L’enjeu aujourd’hui est de construire de nouveaux modes de relations, de faire sienne les notions de reconnaissance mutuelle – notion essentielle sur laquelle se développe la démocratie (Alex Honneth) [6] – d’égalité, de solidarité et de bienveillance. Nous parlons bien ici de penser l’autonomie de l’équipe, non celle de l’individu. Une équipe qui doit pouvoir créer de la différence, de l’altérité pour créer du mouvement et aller de l’avant. Et le numérique participe à ce “monde qui bascule”.

François Silva, après nous avoir proposé ces nouveaux re-pairs (reconnaissance mutuelle, respect de la personne, discussion et débat, régulation et médiation, modes de décision et de relation démocratiques), a enfin présenté une grille de lecture (voir ci-dessous) permettant de comprendre le basculement  de la modernité à la post-modernité – en reprenant les concepts développés par Michel Maffesoli.

 

François Silva

  • Professeur à Kedge Business School
  • Chercheur au Laboratoire de Recherche DICEN (Sciences de l’Information et de la Communication) du CNAM
  • Président de la Commission SIRH/Numérique de l’ANDRH
  • Vice-Président de l’IAS (Institut international de l’audit social)
  • Auteur de nombreux livres et articles sur les nouvelles technologies et la numérisation du monde
  • Plusieurs rapports sur les nouvelles pratiques sociales générées par les Nouvelles Technologies (ANDRH, CIGREF, ORSE, DDD….)

 

Article de Edith Le Gourrier et Blandine Rémiot

[1] Rapport Lemoine sur la «Transformation numérique de l’économie?», Rapport au gouvernement. 2014 . Le portail des ministères économiques et financiers.

[2] BRIERE, Thibaud et LE TEXIER Thibault. « Démocratiser l’entreprise ». Esprit, Juillet 2018.

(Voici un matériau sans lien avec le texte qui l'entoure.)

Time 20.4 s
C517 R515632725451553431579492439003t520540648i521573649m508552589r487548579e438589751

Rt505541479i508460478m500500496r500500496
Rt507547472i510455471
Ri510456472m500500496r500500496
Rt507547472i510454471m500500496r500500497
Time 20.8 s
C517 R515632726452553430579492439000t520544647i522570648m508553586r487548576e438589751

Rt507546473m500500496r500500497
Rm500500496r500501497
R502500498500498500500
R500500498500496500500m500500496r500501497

[3] GODELIER Maurice. La pratique de l’anthropologie : du décentrement à l’engagement. Presses universitaires de Lyon, décembre 2016.

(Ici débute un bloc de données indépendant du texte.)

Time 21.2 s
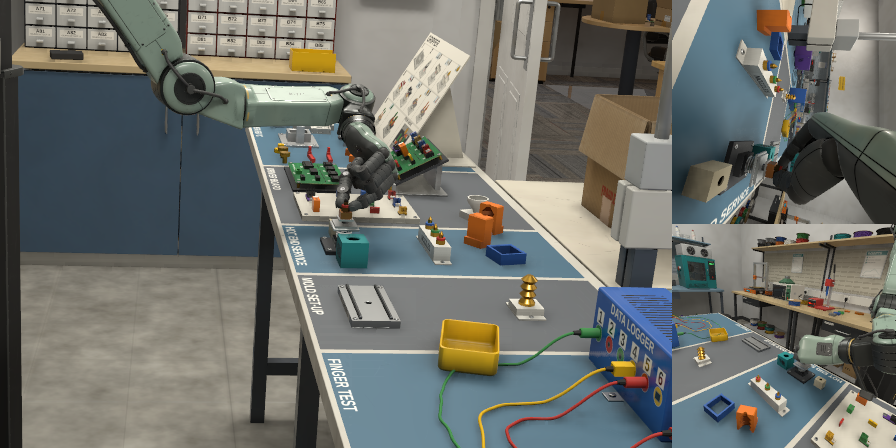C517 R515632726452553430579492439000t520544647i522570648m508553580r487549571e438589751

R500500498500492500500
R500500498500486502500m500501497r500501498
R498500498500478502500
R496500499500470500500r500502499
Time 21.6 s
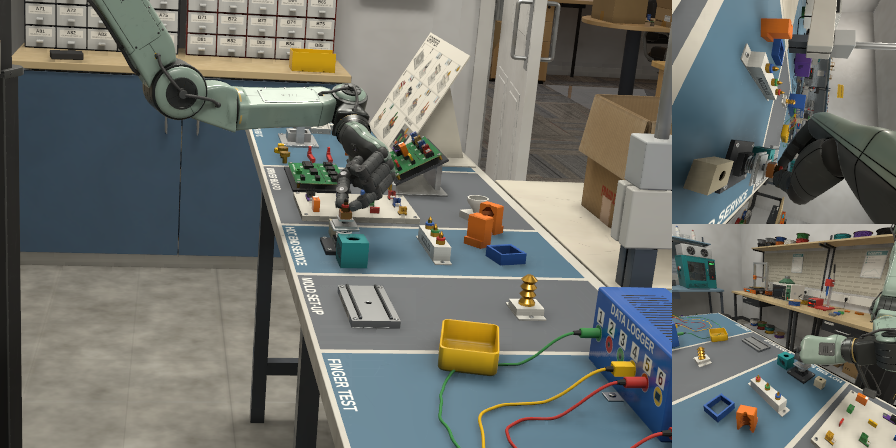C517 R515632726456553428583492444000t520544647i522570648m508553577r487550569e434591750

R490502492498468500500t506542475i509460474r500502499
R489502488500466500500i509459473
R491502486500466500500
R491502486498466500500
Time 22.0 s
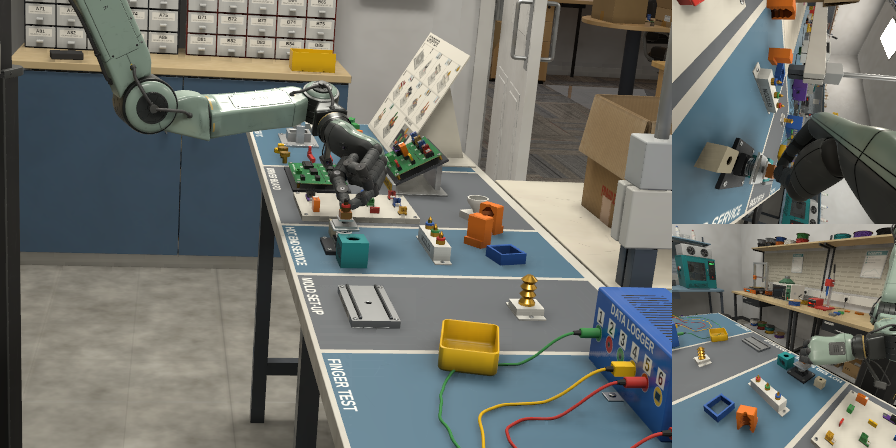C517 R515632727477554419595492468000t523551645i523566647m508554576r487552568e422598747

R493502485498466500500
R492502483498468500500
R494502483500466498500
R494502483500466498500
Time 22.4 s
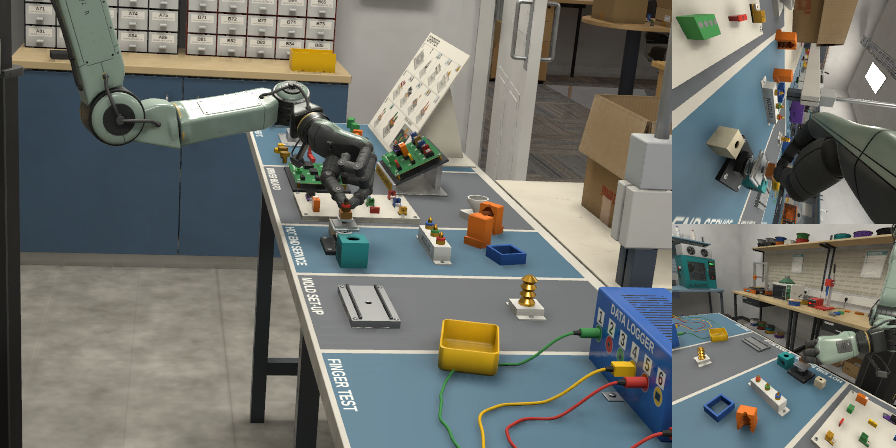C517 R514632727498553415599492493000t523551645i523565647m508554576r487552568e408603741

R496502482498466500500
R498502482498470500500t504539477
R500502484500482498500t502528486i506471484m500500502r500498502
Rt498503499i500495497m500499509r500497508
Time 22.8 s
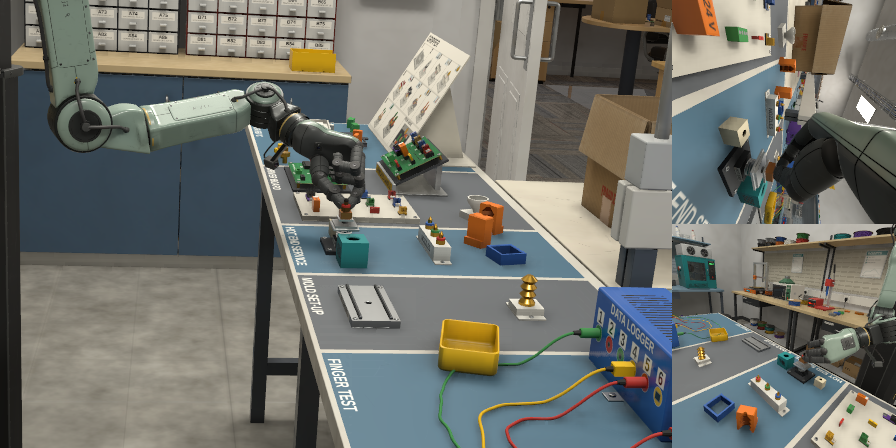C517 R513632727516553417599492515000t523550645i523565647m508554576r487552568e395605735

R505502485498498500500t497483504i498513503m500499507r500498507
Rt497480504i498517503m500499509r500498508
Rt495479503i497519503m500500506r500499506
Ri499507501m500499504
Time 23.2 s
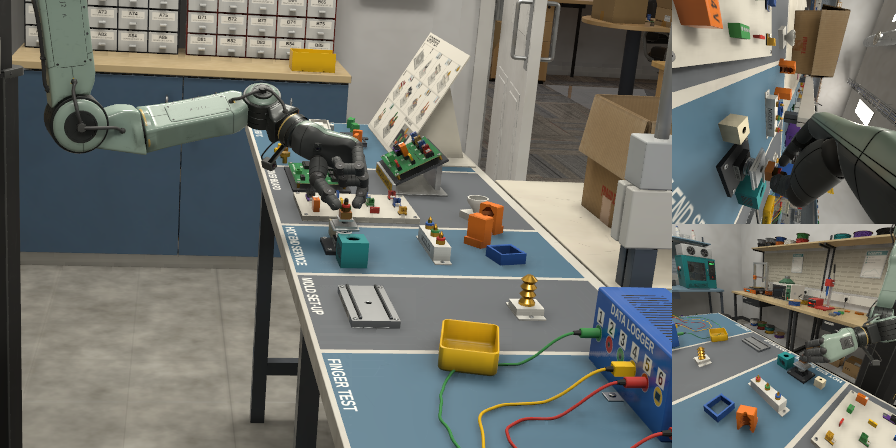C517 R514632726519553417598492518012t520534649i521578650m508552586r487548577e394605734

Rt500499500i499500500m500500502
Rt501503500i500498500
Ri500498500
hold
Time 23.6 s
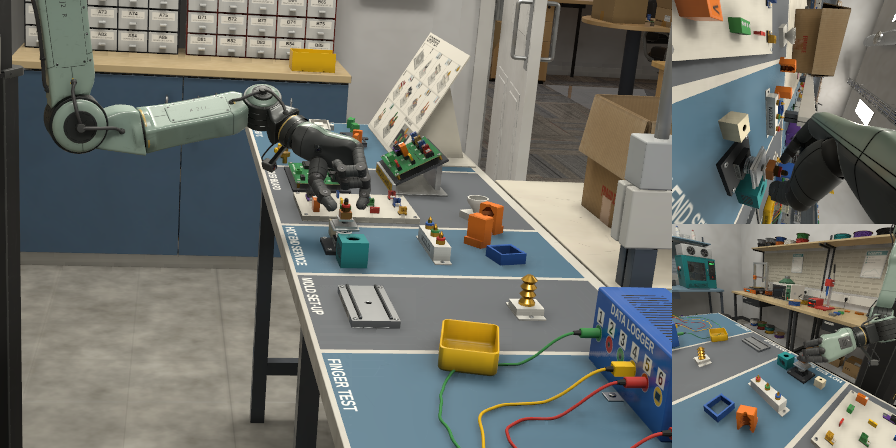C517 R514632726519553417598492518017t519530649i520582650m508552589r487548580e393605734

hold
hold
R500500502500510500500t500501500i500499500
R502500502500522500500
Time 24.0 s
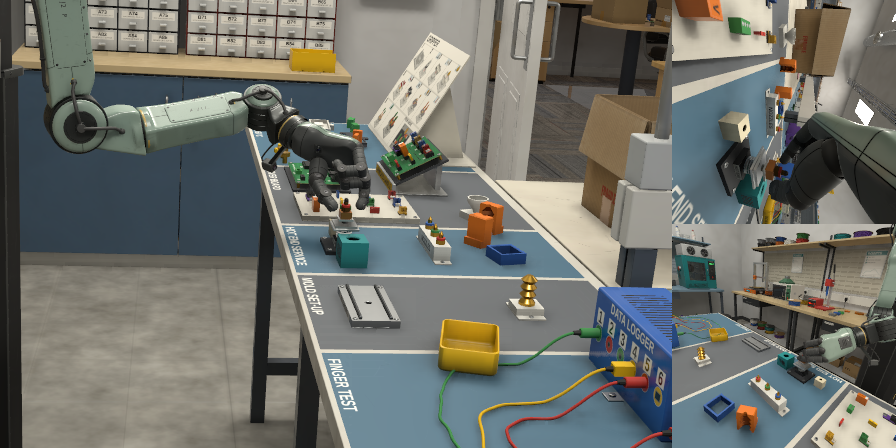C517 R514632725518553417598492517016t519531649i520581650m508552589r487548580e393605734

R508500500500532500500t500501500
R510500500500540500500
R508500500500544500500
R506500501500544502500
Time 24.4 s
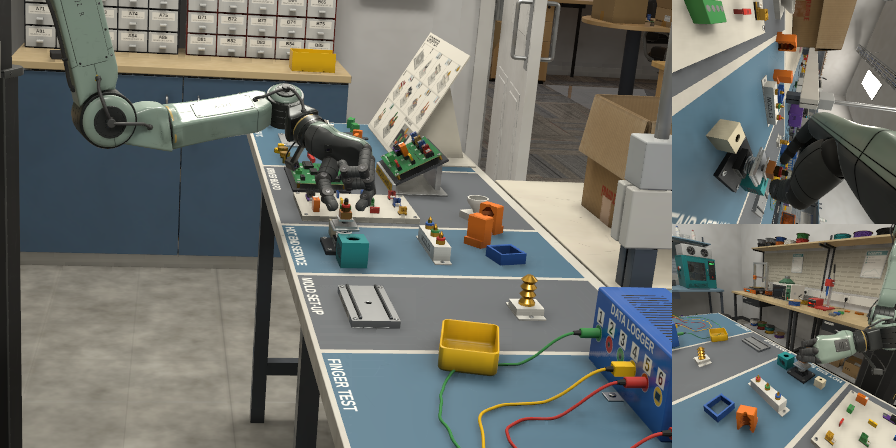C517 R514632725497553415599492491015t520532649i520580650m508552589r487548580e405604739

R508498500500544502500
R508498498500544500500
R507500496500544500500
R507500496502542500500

[4] WENGER, Etienne. Communauté de pratique et théorie sociale de l’apprentissage. Cambridge University Press. 1998

[5] PAYETTE, Adrien, CHAMPAGNE, Claude. Le groupe de codéveloppement professionnel. Québec : Presses de l’université du Québec. 2005

[6] CARRE, Louis, 2013. Axel Honneth: le droit de la reconnaissance. Paris : Michalon, 127 pages, le bien commun.

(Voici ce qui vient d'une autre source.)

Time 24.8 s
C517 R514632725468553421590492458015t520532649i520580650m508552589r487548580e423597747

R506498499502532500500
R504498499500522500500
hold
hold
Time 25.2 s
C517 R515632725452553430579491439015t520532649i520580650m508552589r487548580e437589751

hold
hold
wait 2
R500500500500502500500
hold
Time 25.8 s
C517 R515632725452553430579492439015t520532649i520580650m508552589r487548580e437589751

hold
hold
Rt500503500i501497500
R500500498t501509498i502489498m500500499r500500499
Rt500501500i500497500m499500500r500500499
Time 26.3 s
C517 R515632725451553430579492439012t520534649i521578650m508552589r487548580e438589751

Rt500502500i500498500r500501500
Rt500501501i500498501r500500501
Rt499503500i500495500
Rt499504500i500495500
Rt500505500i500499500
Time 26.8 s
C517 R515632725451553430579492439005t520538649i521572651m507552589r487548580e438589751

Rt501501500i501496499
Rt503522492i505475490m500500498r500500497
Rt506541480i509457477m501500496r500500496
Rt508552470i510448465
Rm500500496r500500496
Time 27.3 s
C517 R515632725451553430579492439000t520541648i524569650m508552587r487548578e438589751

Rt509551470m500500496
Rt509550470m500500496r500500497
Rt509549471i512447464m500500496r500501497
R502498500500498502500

1 commentaire sur « Numérique et mutations sociales »

  • Merci pour ce compte-rendu. M. Silva me semble courir après Mary Parker Follet (1868-1933), citée par exemple dans le Manuel de Prospective stratégique de Michel Godet (3e édition, Tome 1, 2007, pp.33-35) :  » le rôle de l’homme le plus haut placé n’est pas de prendre des décisions pour ses subordonnées mais bien de leur apprendre comment résoudre eux-mêmes leurs problèmes. Le meilleur chef ne convainc pas ses hommes de suivre sa volonté, il leur montre ce qu’ils doivent faire pour assurer leurs responsabilités explicitement définies. Un tel dirigeant ne souhaite pas penser à la place des autres, au contraire, il les entraîne à penser par eux-mêmes ». Le tableau inspiré de Michel Maffesoli mérite aussi d’être mis en perspective. L’expérimentation, la régulation et le feed-back ont toujours été au coeur de l’expérience humaine. La post Modernité est résolument prométhéenne (transhumanisme, renouveau de la conquête spatiale…). L’humilité n’est pas vraiment son fort. Enfin, une discipline telle que la prospective, d’une vieille modernité (futur, progrès, accélération du temps), traite depuis des décennies du décentrement, des interactions avec autrui et du changement de paradigme… Elle offre au numérique une perspective temporelle bienvenue.